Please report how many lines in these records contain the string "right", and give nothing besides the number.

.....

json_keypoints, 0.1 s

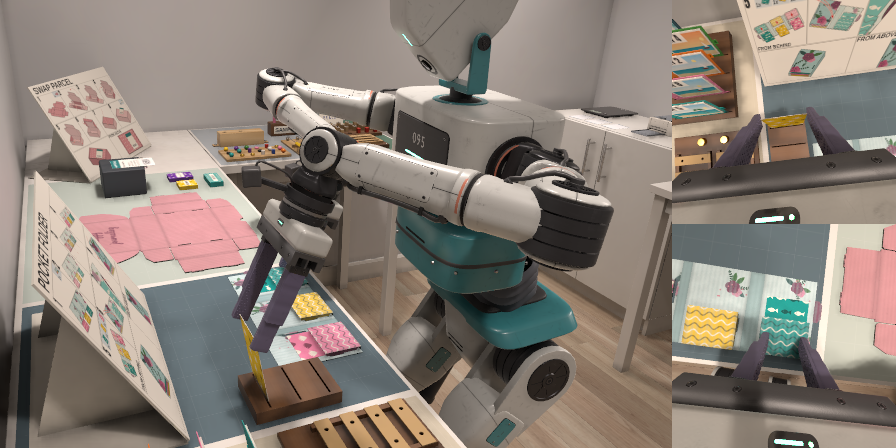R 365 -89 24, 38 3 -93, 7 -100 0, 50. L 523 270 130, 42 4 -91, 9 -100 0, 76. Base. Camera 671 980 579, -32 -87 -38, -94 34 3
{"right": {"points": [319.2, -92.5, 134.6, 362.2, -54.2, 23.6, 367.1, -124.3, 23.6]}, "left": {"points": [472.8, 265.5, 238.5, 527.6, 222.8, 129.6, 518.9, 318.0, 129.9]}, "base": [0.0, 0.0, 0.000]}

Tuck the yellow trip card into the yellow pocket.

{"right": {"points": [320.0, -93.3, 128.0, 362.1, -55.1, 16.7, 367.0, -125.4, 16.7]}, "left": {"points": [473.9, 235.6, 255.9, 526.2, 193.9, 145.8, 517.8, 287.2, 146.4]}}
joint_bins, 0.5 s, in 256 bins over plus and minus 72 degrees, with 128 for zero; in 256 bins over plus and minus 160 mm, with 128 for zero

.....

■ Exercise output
2